Seed funding is what it all begins with. But that’s just the first step! When it comes to setting up a whole new business plan of your own and ditching the idea of working under someone. A master plan to get rid of a dominating boss, a quirky colleague, or obligated timings of the job, there crawls in an idea of the startup. The word startup holds a lot of value in it, from emotions to finance. Startup covers it all. Doesn’t having your own business seem like a dream? No boss, no obligations- Only you, your vision, and the execution of the master plan you chalked out for the world.
Well, how to make this dream come true? Will your baby business survive millions existing already in the big sea? In a country like India where every weekend someone is plotting up the map of success for their business to blow up, another one backs the wrong horse. Ever wondered why it urges people to take a massive step when it comes to startup? Leaving the existing job, investing an enormous amount of money and the risk of starting from scratch, and much more. This is where concepts like seed funding, pre seed funding, angel investors and grants come in.
Having a little business but of your own is surely a fascinating Idea, but what comes next?
Making the dream a reality
It’s an absolute bliss if the idea is self-motivated and innovative, but when you are ready with a vision and a flow chart in your hand with how your plan will be executed you need to make sure that it’s funded up to scratch. Startup funding may seem like an arduous task, precisely when your newly born venture needs more capital than a couple of laps. Unless the funds are rolling in for a good while, it becomes difficult to handle the payouts, operations, and other valuable aspects without having a smooth cash flow. This is where funding plays the role, for you to operate evenly and successfully.
Now getting on to how your master plan will be funded, there are funding stages, which is obvious. Everything has stages- from funding your business to growing it.
The first steps – know the types of investors
At the budding stage of your little venture, the right tick mark on your to-do list should be on the angel investors; these are people who will listen to the pitch of the glorious business you are about to convince them to invest in. Anticipating the favorable union, they will also invest in your innovative idea. Now, these are the saviors, they invest when nobody backs you up. They usually provide capital support at the initial moments to give inertia to your startup; it can also be called pre-seed funding. Now, this angelic entity gives you seed money to start with, like seed funding for your association to bloom. It’s a form of security offering where the investor invests capital in your incorporation in exchange for an equity stake or convertible note stake in the company.

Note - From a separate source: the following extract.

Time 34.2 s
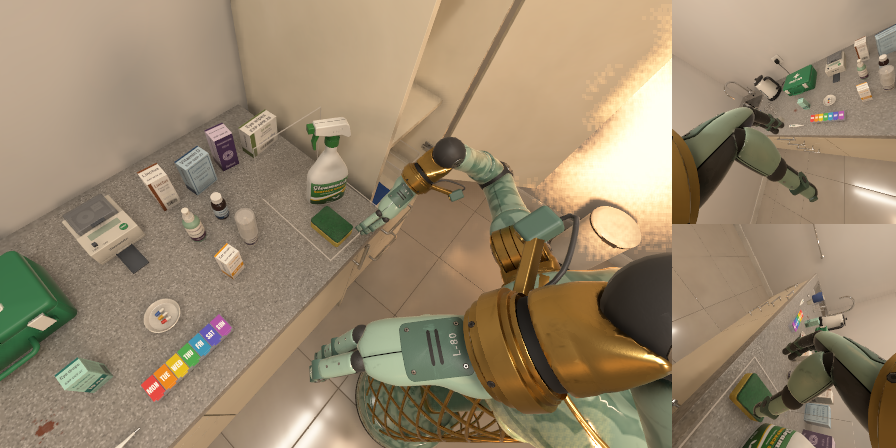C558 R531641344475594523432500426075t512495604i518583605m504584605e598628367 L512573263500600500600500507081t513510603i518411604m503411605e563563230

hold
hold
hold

Now some people lend money when they’re truly intrigued by your business idea after surveying through possible chances of your company rooting into the market, you better pitch them good! Well, Why? Because usually these people called venture capitalists invest in a lump sum and are known for expecting high returns. Now, you know.
Personal funding options
Apart from all the external investors, who else might invest? Perhaps, your family or friends. This is the safest investment you can find as the one lending you the money knows you enough to put their trust in. They stand out to be a reliable alliance besides, you always have them around.
There are other ways to roll in the capital too; one of the ways among these is called crowdfunding. This is a method where a large number of individual investors with collective efforts raise capital. Crowdfunding is the practice of financing a project by raising a small amount of money via certain websites which are dedicated to collecting investments from host investors just so they can help budding startups to blossom.

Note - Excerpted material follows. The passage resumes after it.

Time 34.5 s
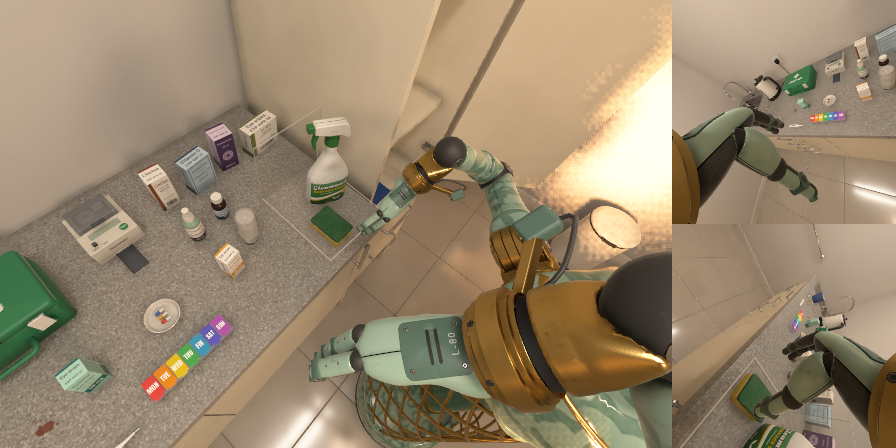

The government does believe in people with vision and is willing to support young minds with aspiring startups. This is why they have come up with schemes to help nascent ventures with schemes that provide collateral-free debt to such startups and encourages them to gain access to a competitive approach.
Small business loans from banks are the ethical way of acquiring capital for startups, which may seem easier for some startups to get than venture capital, which can be a lengthy and herculean process. They’re a great alternative for startups that already have propulsion. Because while venture capitalists are all about taking courageous steps for the potential of a big reward, traditional banking foundations are more concerned with their funds. And unlike taking angel investment or venture capital money, taking up a small business loan assures full ownership of your startup.
Now there are multiple grants, which one you should get your hands on? Government grants for small business come in three forms: Federal, State and Local.
The grant which usually offers the most money is called federal and also, has the most competition. They’re pretty certain and usually associated with a government agency for qualifying for the money and what they expect you to do with it.
State grants, contrarily, are usually less money than federal grants but also that depends on your state which can be less competitive.
The state government may assist the federal government to operate the money that’s been dedicated specifically for small business grants.
Local grants tend to be even smaller than the other two as it’s on the local level but they perhaps be easier to get. These grants are dedicated to improving the local community. So, if your startup is centered on bettering up the town, you exactly know what to look into.
Among all the options, what suits you the best? Is it worth giving it a try?
There are multiple potential ways of funding your venture, several sources to fuel your vision of a successful business running through the years. But it’s important to identify the suitable funding which is favorable to your business plan, contemplating the flow chart you designed for yourself in the beginning, remember? Rethink and examine all the types of startup funding before you plan to execute it.
As no matter what funding you’ll land on, it will be the paces that will lead you to success!